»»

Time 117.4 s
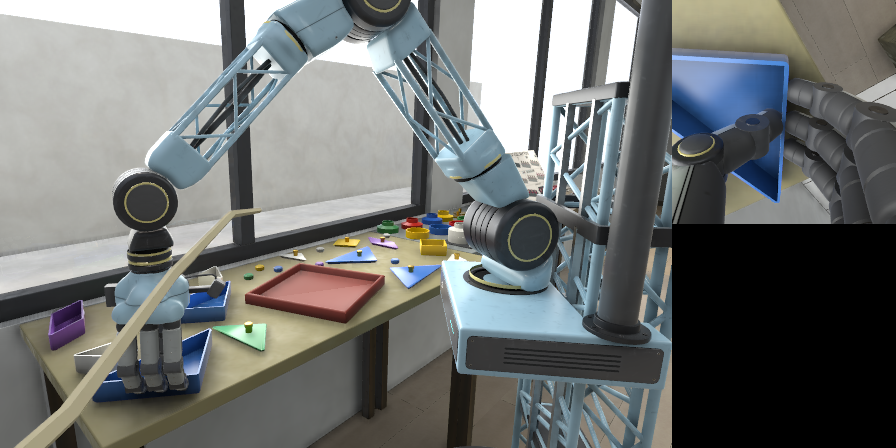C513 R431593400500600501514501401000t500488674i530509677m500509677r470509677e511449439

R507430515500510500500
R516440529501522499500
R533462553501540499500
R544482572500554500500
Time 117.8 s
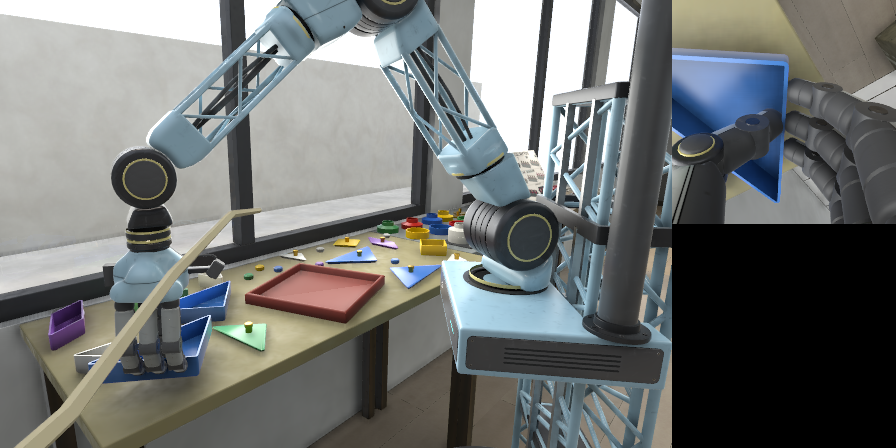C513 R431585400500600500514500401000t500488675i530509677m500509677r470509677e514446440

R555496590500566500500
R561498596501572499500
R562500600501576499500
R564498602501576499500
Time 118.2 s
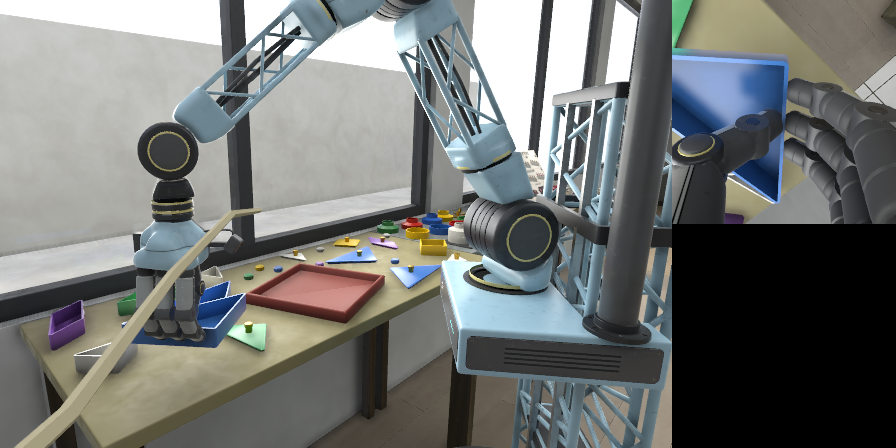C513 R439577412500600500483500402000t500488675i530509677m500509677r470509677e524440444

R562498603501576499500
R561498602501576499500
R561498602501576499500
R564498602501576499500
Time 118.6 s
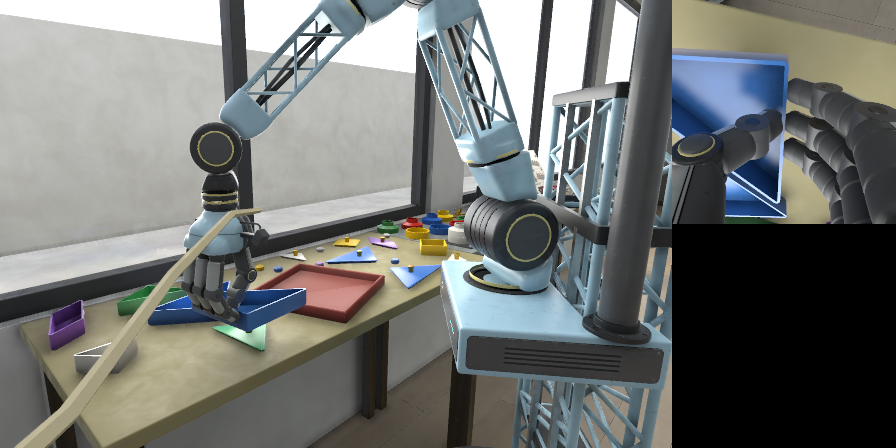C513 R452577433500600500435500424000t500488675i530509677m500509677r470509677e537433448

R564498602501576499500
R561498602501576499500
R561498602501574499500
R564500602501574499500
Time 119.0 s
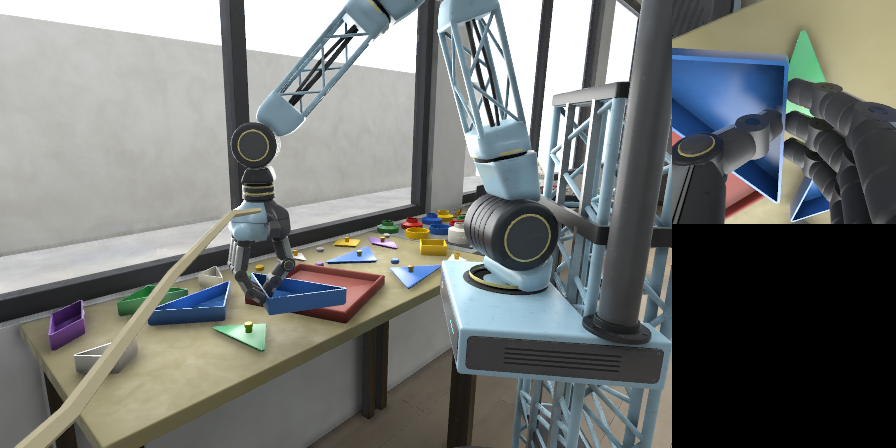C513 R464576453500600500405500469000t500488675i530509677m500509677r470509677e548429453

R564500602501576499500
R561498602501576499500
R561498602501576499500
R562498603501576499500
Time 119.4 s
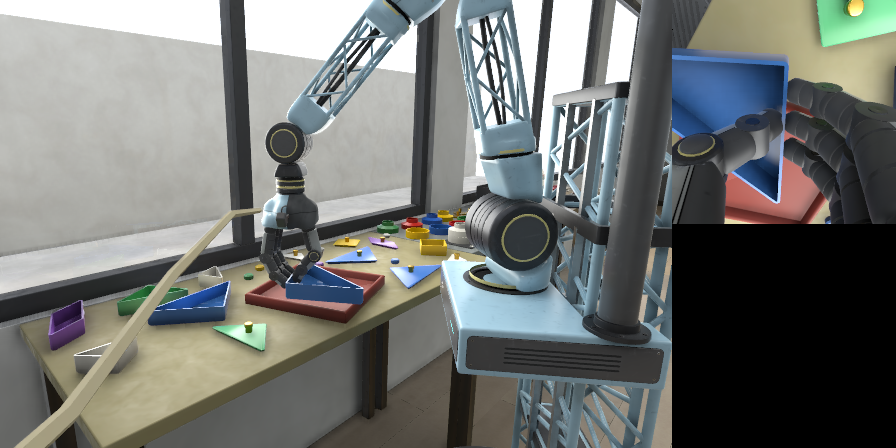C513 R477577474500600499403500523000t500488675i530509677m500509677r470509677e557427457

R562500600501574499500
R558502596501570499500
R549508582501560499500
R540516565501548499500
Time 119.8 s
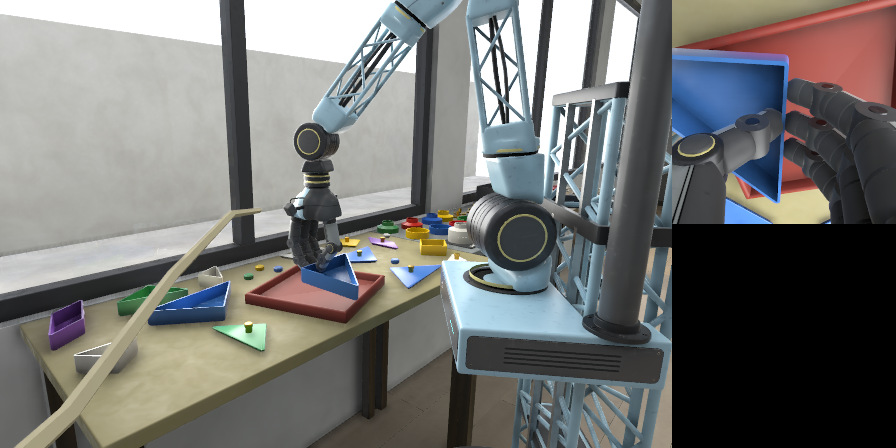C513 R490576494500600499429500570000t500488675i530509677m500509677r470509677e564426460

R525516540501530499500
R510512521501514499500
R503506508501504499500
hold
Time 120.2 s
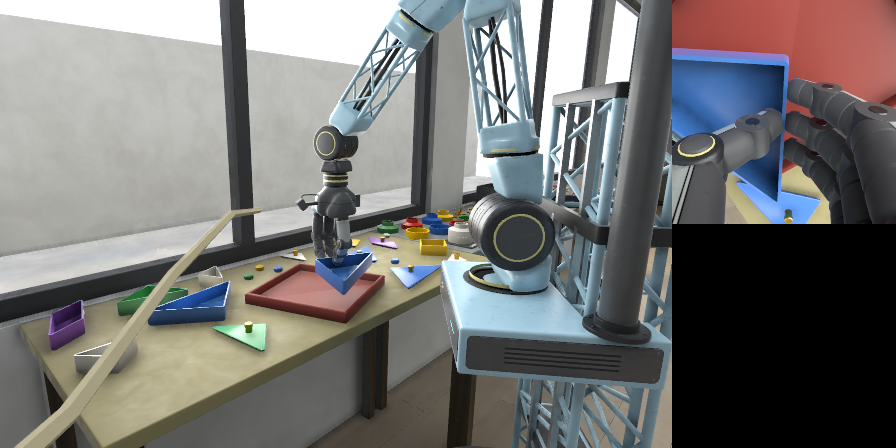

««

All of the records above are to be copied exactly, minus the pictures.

Time 117.4 s
C513 R431593400500600501514501401000t500488674i530509677m500509677r470509677e511449439

R507430515500510500500
R516440529501522499500
R533462553501540499500
R544482572500554500500
Time 117.8 s
C513 R431585400500600500514500401000t500488675i530509677m500509677r470509677e514446440

R555496590500566500500
R561498596501572499500
R562500600501576499500
R564498602501576499500
Time 118.2 s
C513 R439577412500600500483500402000t500488675i530509677m500509677r470509677e524440444

R562498603501576499500
R561498602501576499500
R561498602501576499500
R564498602501576499500
Time 118.6 s
C513 R452577433500600500435500424000t500488675i530509677m500509677r470509677e537433448

R564498602501576499500
R561498602501576499500
R561498602501574499500
R564500602501574499500
Time 119.0 s
C513 R464576453500600500405500469000t500488675i530509677m500509677r470509677e548429453

R564500602501576499500
R561498602501576499500
R561498602501576499500
R562498603501576499500
Time 119.4 s
C513 R477577474500600499403500523000t500488675i530509677m500509677r470509677e557427457

R562500600501574499500
R558502596501570499500
R549508582501560499500
R540516565501548499500
Time 119.8 s
C513 R490576494500600499429500570000t500488675i530509677m500509677r470509677e564426460

R525516540501530499500
R510512521501514499500
R503506508501504499500
hold
Time 120.2 s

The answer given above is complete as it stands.